WESTERN AND EASTERN RELIGION

Religion, as conceived by most Christians of the West, is very different from the religion of India. Three-quarters of it (as Matthew Arnold says) has to do with conduct; it is a code with a very positive and keen divine sanction. Few of its adherents, indeed, have any idea of the true position of morality, and that the code of Christian ethics expresses barely one half of the religious idea. The other half (or even more) is expressed in assurances of holy men that God dwells within us, or even that we are God. A true morality helps us to realize this—morality is not to be tied up and labelled, but is identical with the cosmic as well as individual principle of Love. Sin (i.e. an unloving disposition) is to be avoided because it blurs the outlines of the Divine Form reflected, however dimly, in each of us.

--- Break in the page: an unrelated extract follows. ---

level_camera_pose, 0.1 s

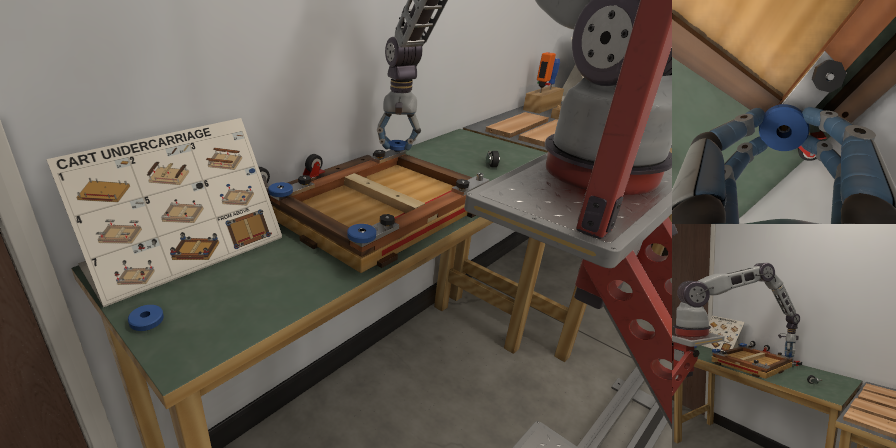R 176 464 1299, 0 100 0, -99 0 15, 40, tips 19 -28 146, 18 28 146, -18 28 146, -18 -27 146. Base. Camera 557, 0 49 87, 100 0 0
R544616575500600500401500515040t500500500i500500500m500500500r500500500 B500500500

There are, no doubt, a heaven where virtue is rewarded, and a hell where vice is punished, for the unphilosophical minds of the vulgar. But the only reward worthy of a lover of God is to get nearer and nearer to Him. Till the indescribable goal (Nirvana) is reached, we must be content with realizing. This is much easier to a Hindu than to an Englishman, because the former has a constant sense of that unseen power which pervades and transcends the universe. I do not understand how Indian seekers after truth can hurry and strive about sublunary matters. Surely they ought to feel 'that this tangible world, with its chatter of right and wrong, subserves the intangible.'

Hard as it must be for the adherents of such different principles to understand each other, it is not, I venture to think, impossible. And, as at once an Anglican Christian and an adopted Brahmaist, I make the attempt to bring East and West religiously together.